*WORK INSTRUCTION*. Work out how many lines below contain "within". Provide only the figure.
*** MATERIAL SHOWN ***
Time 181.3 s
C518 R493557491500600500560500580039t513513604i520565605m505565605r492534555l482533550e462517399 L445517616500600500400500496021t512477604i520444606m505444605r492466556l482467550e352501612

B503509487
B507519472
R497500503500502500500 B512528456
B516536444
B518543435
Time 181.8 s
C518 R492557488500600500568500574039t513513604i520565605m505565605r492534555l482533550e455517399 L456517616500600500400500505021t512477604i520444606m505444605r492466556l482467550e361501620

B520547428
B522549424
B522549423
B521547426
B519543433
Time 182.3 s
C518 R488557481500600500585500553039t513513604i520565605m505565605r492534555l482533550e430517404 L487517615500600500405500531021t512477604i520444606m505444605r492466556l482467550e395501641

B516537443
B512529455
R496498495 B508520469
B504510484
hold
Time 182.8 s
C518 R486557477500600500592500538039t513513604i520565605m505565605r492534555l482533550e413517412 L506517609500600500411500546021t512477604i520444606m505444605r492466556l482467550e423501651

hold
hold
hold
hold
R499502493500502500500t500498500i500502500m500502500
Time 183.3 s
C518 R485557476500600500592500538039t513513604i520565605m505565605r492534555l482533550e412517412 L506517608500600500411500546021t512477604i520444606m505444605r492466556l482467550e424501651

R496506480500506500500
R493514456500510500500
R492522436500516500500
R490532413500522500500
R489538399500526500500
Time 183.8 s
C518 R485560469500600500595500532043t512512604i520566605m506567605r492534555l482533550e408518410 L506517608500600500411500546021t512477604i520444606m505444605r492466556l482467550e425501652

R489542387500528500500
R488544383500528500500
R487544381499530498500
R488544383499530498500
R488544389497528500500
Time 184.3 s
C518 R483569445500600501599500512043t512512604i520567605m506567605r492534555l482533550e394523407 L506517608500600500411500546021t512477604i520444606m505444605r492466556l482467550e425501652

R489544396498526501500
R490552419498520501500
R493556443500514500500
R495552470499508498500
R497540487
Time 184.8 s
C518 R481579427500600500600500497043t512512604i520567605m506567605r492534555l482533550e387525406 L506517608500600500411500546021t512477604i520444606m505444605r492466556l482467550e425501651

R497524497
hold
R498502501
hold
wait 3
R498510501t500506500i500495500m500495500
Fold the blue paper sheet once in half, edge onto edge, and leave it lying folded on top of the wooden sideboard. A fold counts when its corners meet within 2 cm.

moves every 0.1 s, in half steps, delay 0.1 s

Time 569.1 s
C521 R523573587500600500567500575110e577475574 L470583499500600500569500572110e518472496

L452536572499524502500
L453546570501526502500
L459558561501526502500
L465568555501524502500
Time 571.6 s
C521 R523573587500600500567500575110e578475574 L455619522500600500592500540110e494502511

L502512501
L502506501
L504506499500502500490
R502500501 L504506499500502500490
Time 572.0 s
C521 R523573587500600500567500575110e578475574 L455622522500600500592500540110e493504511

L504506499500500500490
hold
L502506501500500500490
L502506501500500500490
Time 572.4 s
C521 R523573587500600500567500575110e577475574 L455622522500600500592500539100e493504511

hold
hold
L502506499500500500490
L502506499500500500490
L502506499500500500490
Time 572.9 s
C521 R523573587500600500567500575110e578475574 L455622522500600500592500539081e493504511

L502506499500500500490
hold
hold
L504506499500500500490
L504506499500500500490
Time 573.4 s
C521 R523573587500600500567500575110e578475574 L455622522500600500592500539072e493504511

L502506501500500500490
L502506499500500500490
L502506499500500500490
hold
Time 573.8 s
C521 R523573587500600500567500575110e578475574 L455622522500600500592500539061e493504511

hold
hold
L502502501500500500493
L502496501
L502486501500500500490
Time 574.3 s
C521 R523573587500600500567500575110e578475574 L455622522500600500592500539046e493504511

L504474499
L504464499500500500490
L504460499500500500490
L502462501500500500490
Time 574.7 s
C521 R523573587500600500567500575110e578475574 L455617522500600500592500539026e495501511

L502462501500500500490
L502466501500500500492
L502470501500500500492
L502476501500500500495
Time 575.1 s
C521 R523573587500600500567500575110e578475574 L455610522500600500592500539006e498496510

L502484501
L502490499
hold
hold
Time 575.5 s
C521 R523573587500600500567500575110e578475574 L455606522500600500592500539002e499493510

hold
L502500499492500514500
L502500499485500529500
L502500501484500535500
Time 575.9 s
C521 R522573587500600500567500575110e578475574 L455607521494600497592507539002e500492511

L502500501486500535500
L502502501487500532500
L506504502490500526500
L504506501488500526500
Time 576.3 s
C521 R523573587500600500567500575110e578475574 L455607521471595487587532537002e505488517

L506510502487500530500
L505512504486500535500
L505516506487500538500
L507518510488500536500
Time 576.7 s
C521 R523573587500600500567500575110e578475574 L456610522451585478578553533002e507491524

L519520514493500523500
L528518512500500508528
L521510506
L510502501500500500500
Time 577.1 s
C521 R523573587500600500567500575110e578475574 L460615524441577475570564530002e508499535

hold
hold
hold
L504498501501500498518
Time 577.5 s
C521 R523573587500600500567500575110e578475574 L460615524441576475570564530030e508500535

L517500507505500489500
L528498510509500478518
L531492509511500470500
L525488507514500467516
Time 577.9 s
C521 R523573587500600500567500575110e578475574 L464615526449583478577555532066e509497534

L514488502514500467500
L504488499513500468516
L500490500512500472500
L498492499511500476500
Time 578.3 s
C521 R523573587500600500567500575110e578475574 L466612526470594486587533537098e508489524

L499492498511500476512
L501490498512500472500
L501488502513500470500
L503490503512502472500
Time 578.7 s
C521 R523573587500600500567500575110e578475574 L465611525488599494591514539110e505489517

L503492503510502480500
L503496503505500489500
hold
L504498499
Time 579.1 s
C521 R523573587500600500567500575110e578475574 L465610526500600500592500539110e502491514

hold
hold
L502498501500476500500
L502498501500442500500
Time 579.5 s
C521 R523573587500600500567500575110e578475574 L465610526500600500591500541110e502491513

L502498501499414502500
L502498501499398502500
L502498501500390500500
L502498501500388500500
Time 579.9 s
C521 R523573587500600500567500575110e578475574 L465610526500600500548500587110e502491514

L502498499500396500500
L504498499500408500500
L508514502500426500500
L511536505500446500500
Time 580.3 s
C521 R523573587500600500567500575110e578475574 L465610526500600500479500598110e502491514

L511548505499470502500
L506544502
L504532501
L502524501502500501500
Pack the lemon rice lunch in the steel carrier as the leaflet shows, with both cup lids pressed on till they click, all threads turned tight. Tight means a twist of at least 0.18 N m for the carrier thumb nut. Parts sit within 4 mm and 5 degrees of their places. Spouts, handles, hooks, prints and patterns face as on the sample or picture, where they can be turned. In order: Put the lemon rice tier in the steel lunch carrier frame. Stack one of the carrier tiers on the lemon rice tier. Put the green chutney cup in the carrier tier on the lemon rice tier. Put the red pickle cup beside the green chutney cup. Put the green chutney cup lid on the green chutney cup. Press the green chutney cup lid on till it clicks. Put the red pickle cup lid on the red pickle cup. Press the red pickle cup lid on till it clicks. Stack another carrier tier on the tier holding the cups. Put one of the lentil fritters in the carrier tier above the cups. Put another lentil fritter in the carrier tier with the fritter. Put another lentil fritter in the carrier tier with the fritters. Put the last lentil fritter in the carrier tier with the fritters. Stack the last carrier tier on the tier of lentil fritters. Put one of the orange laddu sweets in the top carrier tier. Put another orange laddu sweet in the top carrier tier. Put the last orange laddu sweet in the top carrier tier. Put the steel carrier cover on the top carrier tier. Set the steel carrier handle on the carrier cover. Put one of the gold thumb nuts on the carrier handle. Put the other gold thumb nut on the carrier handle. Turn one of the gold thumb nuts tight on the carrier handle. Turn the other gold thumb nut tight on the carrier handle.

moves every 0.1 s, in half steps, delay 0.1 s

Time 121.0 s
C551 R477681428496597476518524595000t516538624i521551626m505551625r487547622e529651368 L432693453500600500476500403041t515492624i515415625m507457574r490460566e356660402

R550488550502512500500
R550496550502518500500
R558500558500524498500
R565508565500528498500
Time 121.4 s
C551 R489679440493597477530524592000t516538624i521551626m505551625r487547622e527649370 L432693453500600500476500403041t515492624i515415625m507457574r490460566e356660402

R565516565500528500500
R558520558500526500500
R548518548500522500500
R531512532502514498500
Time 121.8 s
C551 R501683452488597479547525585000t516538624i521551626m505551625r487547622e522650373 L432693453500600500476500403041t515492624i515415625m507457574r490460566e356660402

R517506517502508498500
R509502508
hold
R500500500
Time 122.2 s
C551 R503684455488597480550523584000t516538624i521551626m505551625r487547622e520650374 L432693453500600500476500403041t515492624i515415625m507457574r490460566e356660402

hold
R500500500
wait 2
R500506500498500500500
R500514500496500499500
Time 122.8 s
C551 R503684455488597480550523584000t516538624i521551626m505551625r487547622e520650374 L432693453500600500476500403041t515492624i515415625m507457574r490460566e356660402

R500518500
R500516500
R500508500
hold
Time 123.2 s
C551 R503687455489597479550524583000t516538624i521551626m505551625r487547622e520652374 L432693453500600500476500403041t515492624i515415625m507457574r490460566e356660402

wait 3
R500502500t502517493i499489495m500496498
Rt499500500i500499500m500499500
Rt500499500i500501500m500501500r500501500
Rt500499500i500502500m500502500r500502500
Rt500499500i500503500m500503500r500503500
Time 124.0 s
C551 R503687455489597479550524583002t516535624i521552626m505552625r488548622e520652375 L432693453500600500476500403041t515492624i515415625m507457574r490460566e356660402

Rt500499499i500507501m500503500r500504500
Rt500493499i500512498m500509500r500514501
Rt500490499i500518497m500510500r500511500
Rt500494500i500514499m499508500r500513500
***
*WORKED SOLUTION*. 2